Just as often, she said, it can be a logistical difficulty; for many single parents, caring for their other children, putting food on the table and keeping regular physician appointments can be hard enough, especially when a parent is on the lower end of the economic scale.
“Trying to get the stigma taken off the mental health component is a challenge,” she said.
Even among school teachers who see the children daily, considering children’s mental health conditions is uncommon, said Scott Murphy, her husband, who also works at the center.
“The first thing students say is, ‘no one listens to me,’ ” he said. “We’re not teaching this in school. Nobody talks about it until it’s too late. These kids are just being medicated and pushed aside.”
A staff member at , which partners with Naomi’s House, said the program is viewed there as a success, but declined to comment on record further about the program’s impact on students.
According to Scott Murphy, a major goal of the center is to get students on the honor roll. All but one of the students currently enrolled at Naomi’s House has done so, he added.
“It’s a total sanctuary for them,” he said, adding that students built friendships they might not have formed while struggling in school.
Material influences can be just as important as psychological ones, Denise Murphy said. The center makes sure kids eat dinner there and get adequate exercise. In the winter, the center even tries to provide gloves, hats and coats for children who need them.
“It’s kind of hard to say ‘everything’s going to be OK’ when you don’t have a coat,” she said. “We like to create a family atmosphere here — it is a house. At the same time, we’re giving them direction, we’re giving them love.”
In the warmer months, children care for a garden planted in the yard behind the facility. Vegetables from the garden are used in the center’s dinners, but children can take them home, too. Murphy said she allows students to come by anytime to weed the garden or pick a vegetable, and often they do.

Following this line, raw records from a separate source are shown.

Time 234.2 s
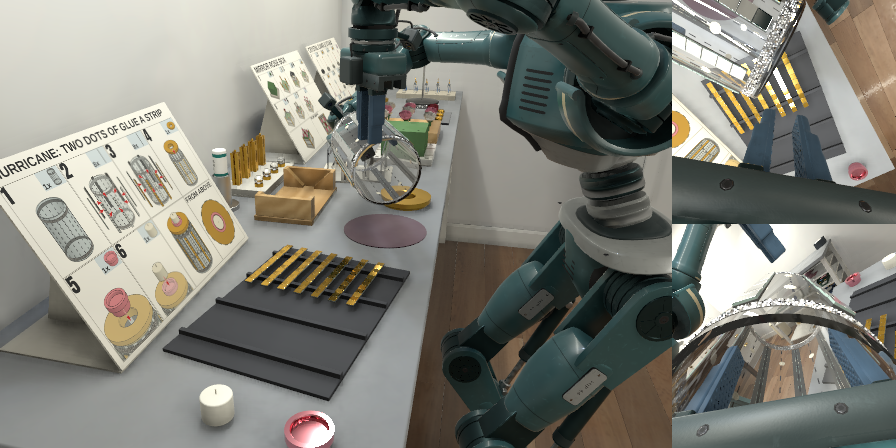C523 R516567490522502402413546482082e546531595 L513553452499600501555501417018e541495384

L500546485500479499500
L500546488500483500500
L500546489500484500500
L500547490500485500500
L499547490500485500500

Sometimes, she added, the children will be playing outside, perhaps a game of kickball, and kids from the neighborhood will join in. They may not be familiar with Naomi’s House, with mental illness or the difficulties these children face, but she doesn’t stop them for a lecture.

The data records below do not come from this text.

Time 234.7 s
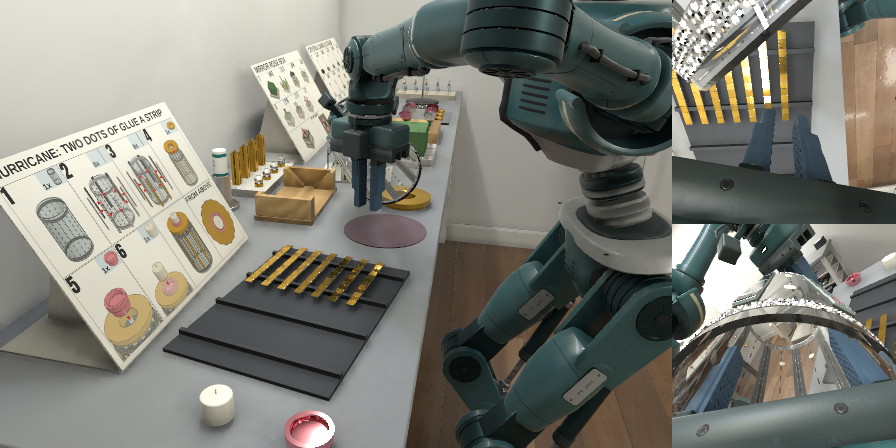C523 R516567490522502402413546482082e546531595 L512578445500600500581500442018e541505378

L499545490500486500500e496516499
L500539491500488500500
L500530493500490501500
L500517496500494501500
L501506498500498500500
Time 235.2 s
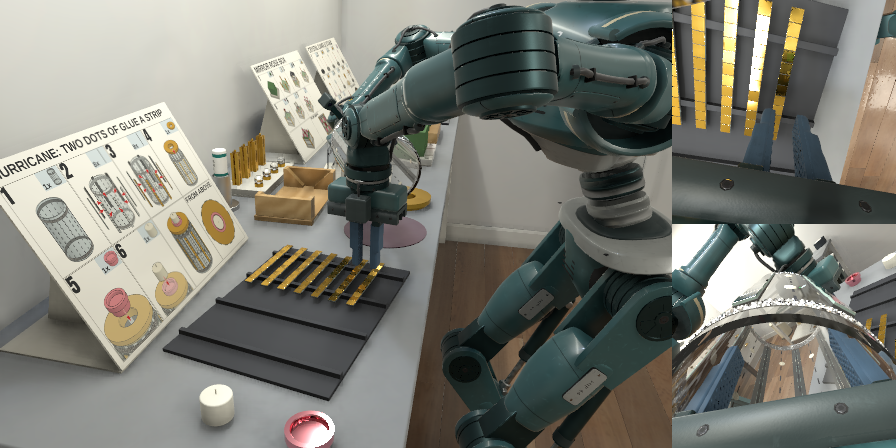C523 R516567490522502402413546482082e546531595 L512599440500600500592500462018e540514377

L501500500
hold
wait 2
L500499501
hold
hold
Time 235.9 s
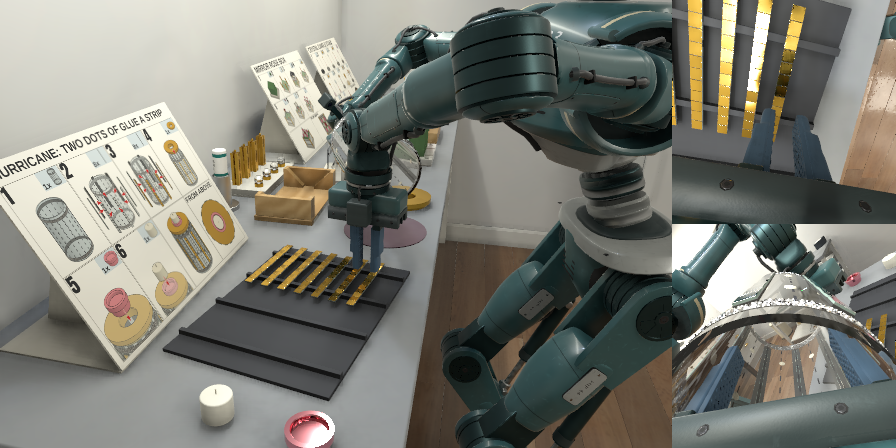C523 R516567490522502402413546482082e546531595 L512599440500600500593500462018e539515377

“That’s OK,” she said. “We’re part of the community.”
‘We don’t live like that.’
Denise and Scott, who works as a butcher at the local Giant Eagle by day, said the Swissvale community has been responsive to Naomi’s House, offering help and complimenting their efforts.
“Typically, people don’t speak when they see each other on the street,” Scott Murphy said. “It’s different here.”
The building itself was formerly a bar, which after closing sat vacant for three years before the Murphys purchased it. When they started renovations, the block glass windows were caked in plaster to keep out light.
“First, they told us to put bars on the windows,” Denise Murphy said of community members. “I told them, ‘We don’t live like that.’ ”
Now, those windows are exposed and detailed with bright paint, spilling a calm and multicolored light across a carpeted room where martial arts lessons are held. A horseshoe bar was replaced by a wood-floored dance studio with mirror-lined walls and a baby grand piano in one corner. A spacious dining area’s tables are flooded with natural light, and a quiet nook contains an office crammed with books, games and a computer.
While a corner nearby used to be known as a hot spot for drug activity, that has changed since Naomi’s House opened, Scott Murphy said. Above all, he added, Naomi’s House wants to be a positive force in the community at-large, working to better the neighborhood from the bottom up.
“We’re not rich,” Scott Murphy said. “We didn’t have anything, just love and labor.”
Denise said she earns revenue through insurance payments for the group therapy sessions, but the rest is on the house. They subcontract out of pocket for services like the martial arts instruction.
But between payments from the children’s insurance providers and her private practice, she makes enough to keep the doors open — which, ultimately, is her only concern.
“We do it because the need is here,” she said. “We’re really just trying to get in and support our families, support our communities.”